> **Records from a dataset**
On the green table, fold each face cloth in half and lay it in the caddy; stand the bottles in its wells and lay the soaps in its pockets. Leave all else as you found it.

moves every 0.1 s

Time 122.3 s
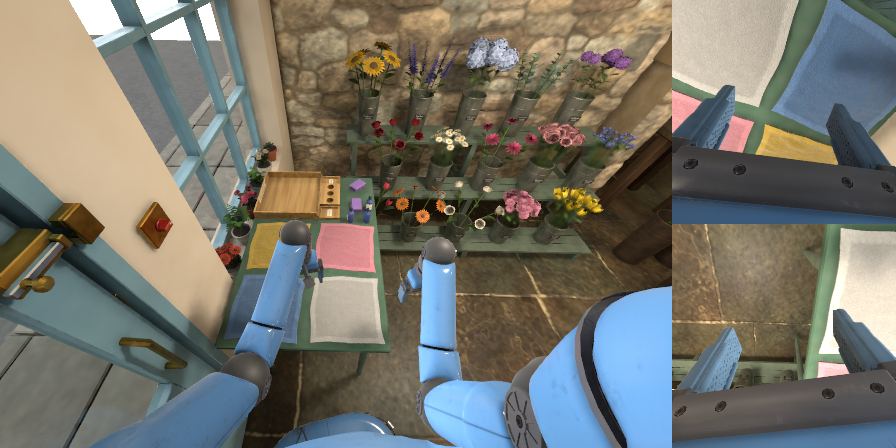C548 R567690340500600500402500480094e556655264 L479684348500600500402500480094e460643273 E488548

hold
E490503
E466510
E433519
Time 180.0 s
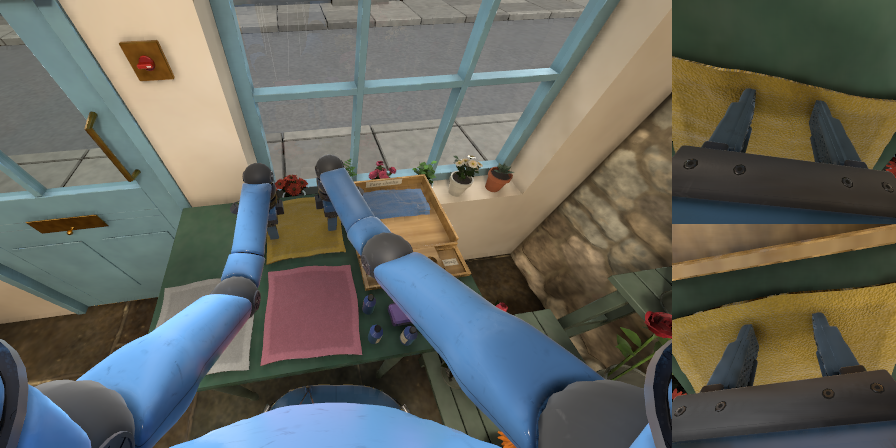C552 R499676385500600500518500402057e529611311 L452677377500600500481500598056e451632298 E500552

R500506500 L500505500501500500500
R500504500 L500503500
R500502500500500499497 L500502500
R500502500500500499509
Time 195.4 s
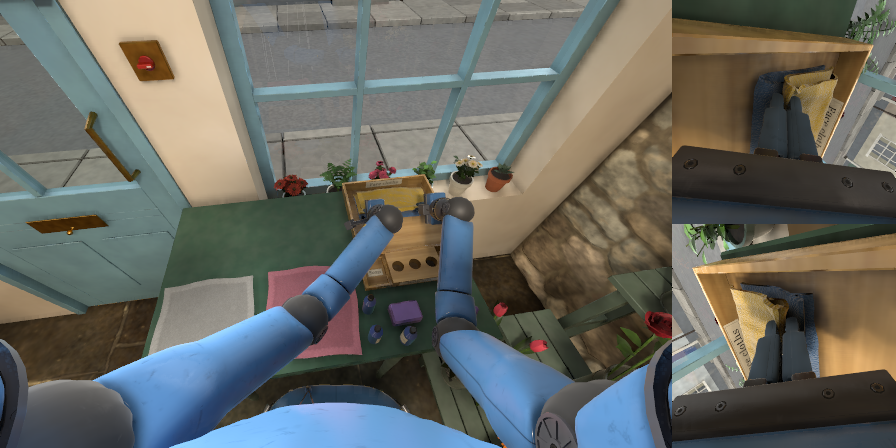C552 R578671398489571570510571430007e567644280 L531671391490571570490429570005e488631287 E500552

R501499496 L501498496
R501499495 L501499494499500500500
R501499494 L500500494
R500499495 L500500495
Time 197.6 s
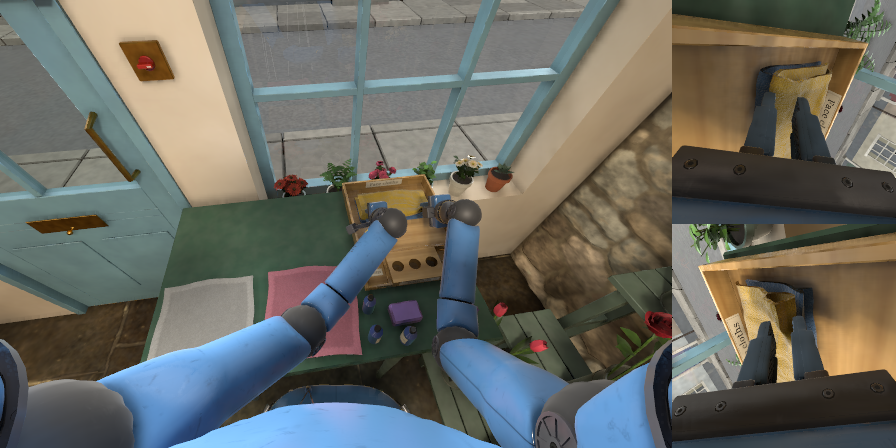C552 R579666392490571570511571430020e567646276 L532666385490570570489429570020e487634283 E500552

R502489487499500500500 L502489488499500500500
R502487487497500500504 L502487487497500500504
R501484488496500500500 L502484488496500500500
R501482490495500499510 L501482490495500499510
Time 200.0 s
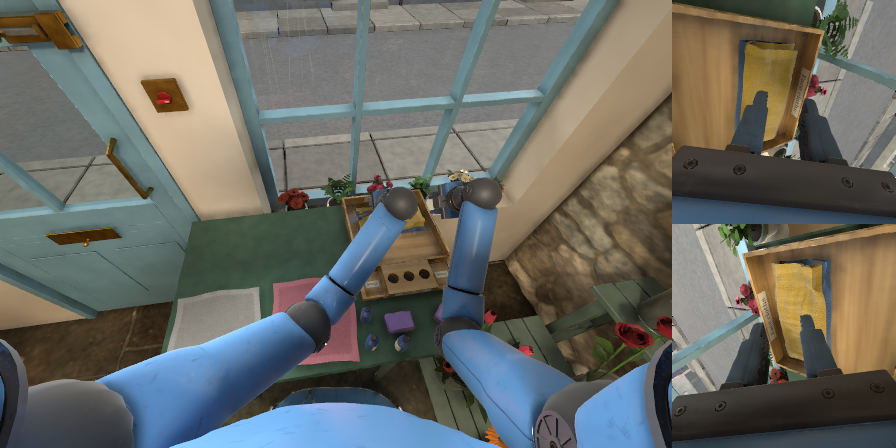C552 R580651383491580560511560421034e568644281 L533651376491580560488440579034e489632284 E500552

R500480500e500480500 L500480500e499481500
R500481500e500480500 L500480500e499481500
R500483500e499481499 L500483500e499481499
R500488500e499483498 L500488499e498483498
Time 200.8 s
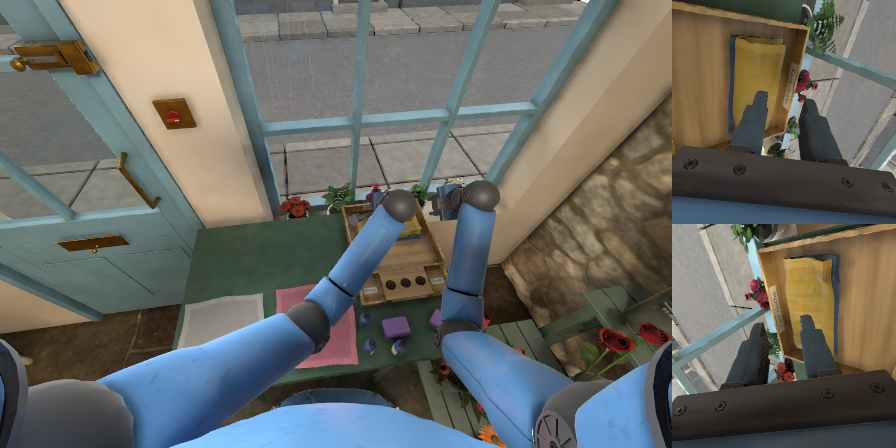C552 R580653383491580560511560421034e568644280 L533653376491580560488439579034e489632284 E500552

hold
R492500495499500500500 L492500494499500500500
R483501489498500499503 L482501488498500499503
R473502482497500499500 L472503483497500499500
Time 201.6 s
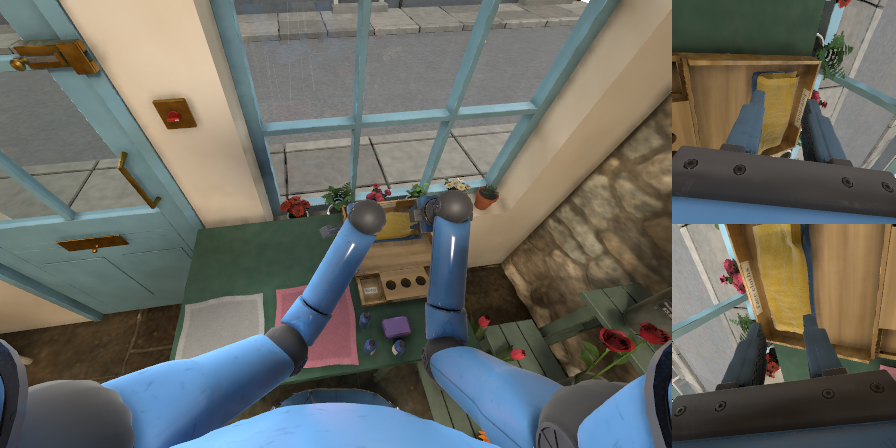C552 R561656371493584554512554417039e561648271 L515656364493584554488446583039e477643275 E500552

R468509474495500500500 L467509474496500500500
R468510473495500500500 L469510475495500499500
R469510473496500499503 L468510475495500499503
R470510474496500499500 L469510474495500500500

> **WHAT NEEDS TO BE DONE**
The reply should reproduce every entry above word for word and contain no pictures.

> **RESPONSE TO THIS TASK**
On the green table, fold each face cloth in half and lay it in the caddy; stand the bottles in its wells and lay the soaps in its pockets. Leave all else as you found it.

moves every 0.1 s

Time 122.3 s
C548 R567690340500600500402500480094e556655264 L479684348500600500402500480094e460643273 E488548

hold
E490503
E466510
E433519
Time 180.0 s
C552 R499676385500600500518500402057e529611311 L452677377500600500481500598056e451632298 E500552

R500506500 L500505500501500500500
R500504500 L500503500
R500502500500500499497 L500502500
R500502500500500499509
Time 195.4 s
C552 R578671398489571570510571430007e567644280 L531671391490571570490429570005e488631287 E500552

R501499496 L501498496
R501499495 L501499494499500500500
R501499494 L500500494
R500499495 L500500495
Time 197.6 s
C552 R579666392490571570511571430020e567646276 L532666385490570570489429570020e487634283 E500552

R502489487499500500500 L502489488499500500500
R502487487497500500504 L502487487497500500504
R501484488496500500500 L502484488496500500500
R501482490495500499510 L501482490495500499510
Time 200.0 s
C552 R580651383491580560511560421034e568644281 L533651376491580560488440579034e489632284 E500552

R500480500e500480500 L500480500e499481500
R500481500e500480500 L500480500e499481500
R500483500e499481499 L500483500e499481499
R500488500e499483498 L500488499e498483498
Time 200.8 s
C552 R580653383491580560511560421034e568644280 L533653376491580560488439579034e489632284 E500552

hold
R492500495499500500500 L492500494499500500500
R483501489498500499503 L482501488498500499503
R473502482497500499500 L472503483497500499500
Time 201.6 s
C552 R561656371493584554512554417039e561648271 L515656364493584554488446583039e477643275 E500552

R468509474495500500500 L467509474496500500500
R468510473495500500500 L469510475495500499500
R469510473496500499503 L468510475495500499503
R470510474496500499500 L469510474495500500500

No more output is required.